Арабелла с минуту молча смотрела на него, затем ответила, не скрывая досады:
— Хорошо. Я обещаю… не подвергать себя опасности.
***
— Арабелла, — тихо позвал Блад и тронул ее за плечо.
Арабелла продолжала ровно и глубоко дышать, но по напряженной позе он догадывался, что она не спит.
«Как, впрочем, и в другие ночи, — сказал он себе, — просто мне было проще считать иначе».
Медленно выдохнув, Блад убрал руку. Арабелла, его жена, свет, озаривший его жизнь, нежное весеннее утро… Она обижена и разгневана на него, и дело не только в Фуэго. Он был благодарен ей — за ее терпение и ненавязчивую заботу, за то, как она оберегала его покой в те краткие часы, которые он проводил дома. И за то, что она ни о чем не расспрашивала его.
Чертово землетрясение! Масштабы катастрофы были столь велики, что он с величайшим трудом удержал ситуацию в своих руках. Люди ожидали его решений, и в их глазах ужас мешался с надеждой. А он, беспрестанно сталкиваясь с невыразимым горем и самой черной подлостью, привык подавлять собственные гнев и отчаяние.
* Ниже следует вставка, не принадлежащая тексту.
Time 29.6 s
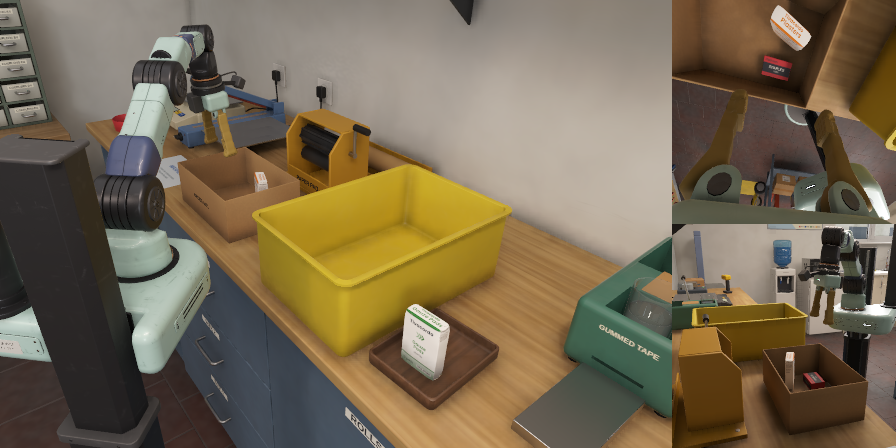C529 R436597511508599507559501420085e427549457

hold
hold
Колоссальное напряжение, в котором он пребывал, оставило ему слишком мало душевных сил на нежность и ласку. В какой-то момент он осознал, что отдалился от жены, и это встревожило его. Он видел, что их отчуждение ранит Арабеллу. Но… наступал новый день, и очередной оползень перекрывал только что восстановленную дорогу или сбежавшие во время землетрясения негры-рабы сжигали плантации тростника или угоняли скот.
Тем досаднее эта глупая ссора. Взбрело же в голову дону Иларио подарить ему Фуэго! Его надо как можно скорее убрать из конюшни. Эмили, у которой недавно появился пони, может нечаянно забраться к жеребцу в стойло. То или иное решение найдется — это не столь важно.
Но Арабелла…
Так ничего и не придумав, Блад провалился в темный омут сна без сновидений.
Судьба ведет героев своими путями, и каждому из них уготованы испытания. И никто не может знать, что его ждет. 1694-96 гг.